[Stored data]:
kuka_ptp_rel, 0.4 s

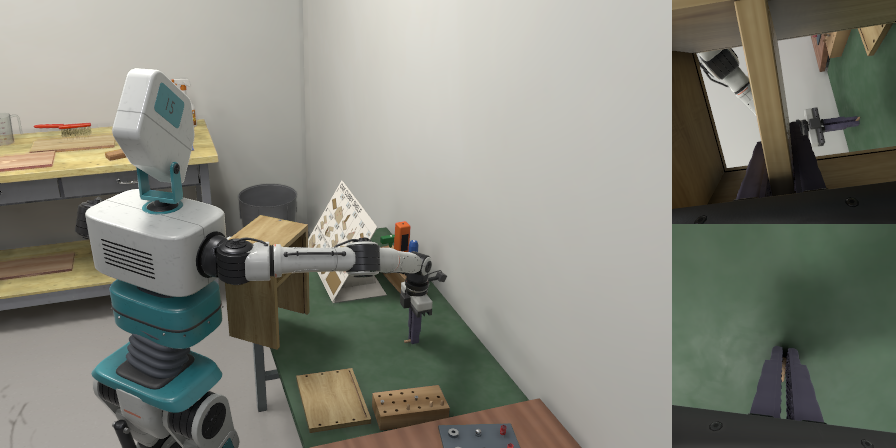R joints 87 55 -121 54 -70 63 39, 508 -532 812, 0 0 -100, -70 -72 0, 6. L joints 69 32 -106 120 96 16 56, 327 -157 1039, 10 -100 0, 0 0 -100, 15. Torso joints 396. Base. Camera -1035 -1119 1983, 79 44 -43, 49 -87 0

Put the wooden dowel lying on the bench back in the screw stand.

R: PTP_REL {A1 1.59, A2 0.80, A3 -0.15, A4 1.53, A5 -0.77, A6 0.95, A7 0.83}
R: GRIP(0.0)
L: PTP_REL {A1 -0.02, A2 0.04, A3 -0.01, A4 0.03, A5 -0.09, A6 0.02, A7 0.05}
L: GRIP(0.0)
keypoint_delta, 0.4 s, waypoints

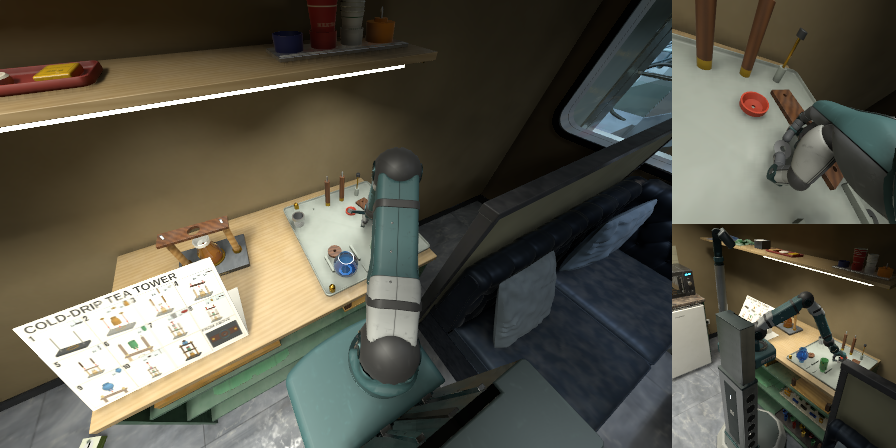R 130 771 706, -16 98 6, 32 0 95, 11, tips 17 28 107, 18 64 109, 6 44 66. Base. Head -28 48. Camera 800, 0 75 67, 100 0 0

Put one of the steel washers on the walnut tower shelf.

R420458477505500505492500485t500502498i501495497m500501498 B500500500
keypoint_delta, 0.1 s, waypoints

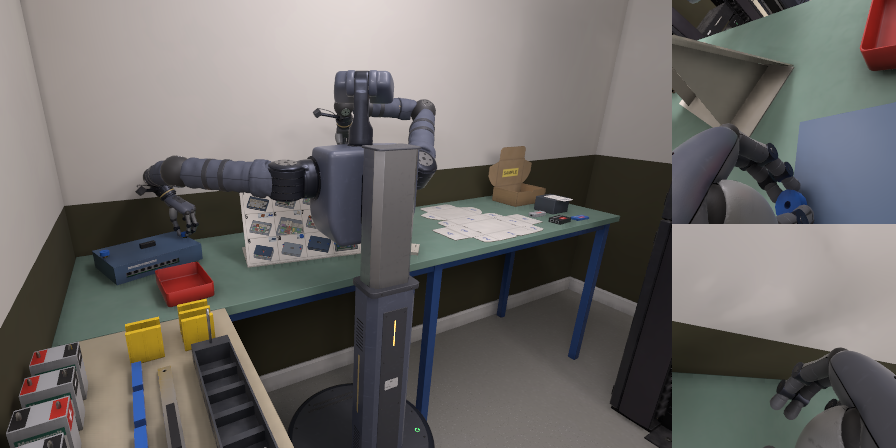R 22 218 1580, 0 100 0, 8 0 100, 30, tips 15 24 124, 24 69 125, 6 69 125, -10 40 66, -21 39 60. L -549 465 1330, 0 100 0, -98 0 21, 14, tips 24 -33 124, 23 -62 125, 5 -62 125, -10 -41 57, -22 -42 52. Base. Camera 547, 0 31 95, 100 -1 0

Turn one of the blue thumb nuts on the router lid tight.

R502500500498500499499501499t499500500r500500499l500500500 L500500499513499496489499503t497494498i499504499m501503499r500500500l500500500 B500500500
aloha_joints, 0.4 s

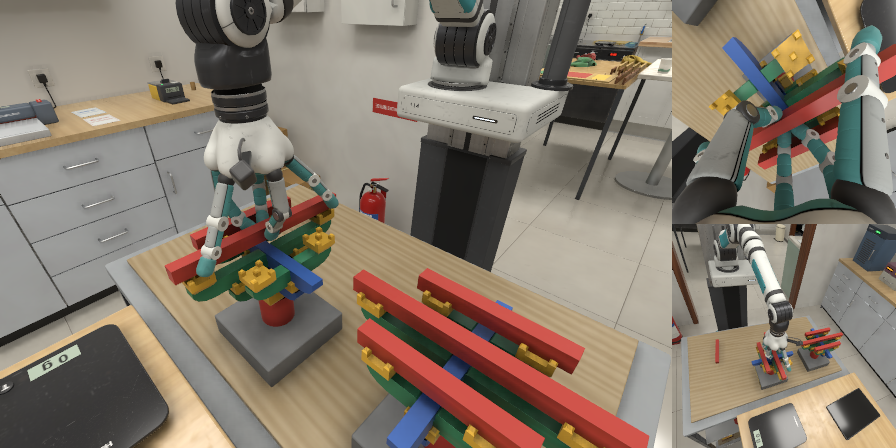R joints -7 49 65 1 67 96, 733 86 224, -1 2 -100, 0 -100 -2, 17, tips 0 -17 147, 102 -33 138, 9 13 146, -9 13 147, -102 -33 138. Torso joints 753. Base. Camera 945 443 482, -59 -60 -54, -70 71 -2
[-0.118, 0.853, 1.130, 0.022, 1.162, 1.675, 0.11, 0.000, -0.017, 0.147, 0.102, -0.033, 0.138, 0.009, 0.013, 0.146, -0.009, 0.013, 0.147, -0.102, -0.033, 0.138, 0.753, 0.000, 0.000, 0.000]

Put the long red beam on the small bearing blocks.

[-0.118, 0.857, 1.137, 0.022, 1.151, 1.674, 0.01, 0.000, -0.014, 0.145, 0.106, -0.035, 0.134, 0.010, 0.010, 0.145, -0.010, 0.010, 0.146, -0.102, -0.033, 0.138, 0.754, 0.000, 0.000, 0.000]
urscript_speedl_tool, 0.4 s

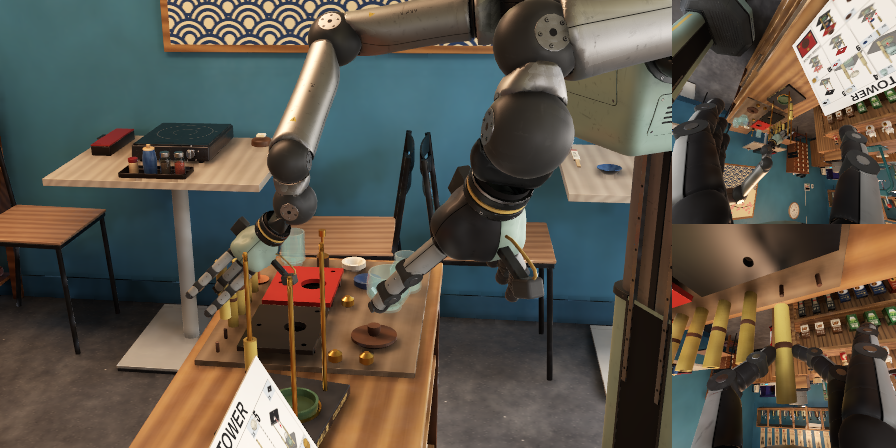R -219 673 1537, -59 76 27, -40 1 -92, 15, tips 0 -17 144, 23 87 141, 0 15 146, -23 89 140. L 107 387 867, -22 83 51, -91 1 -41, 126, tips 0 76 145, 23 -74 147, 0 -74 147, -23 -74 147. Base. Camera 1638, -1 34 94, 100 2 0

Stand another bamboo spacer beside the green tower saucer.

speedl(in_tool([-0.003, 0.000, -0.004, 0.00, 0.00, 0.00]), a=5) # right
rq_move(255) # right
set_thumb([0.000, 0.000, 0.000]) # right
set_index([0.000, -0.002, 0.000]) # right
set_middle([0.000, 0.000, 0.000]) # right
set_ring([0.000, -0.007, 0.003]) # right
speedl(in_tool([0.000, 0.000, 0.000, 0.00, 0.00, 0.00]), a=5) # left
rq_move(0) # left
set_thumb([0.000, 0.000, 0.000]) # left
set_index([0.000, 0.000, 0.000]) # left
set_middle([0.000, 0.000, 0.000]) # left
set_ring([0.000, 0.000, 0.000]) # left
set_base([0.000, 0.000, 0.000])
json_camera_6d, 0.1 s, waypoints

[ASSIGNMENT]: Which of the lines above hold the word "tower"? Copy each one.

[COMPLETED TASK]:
Put one of the steel washers on the walnut tower shelf.
Stand another bamboo spacer beside the green tower saucer.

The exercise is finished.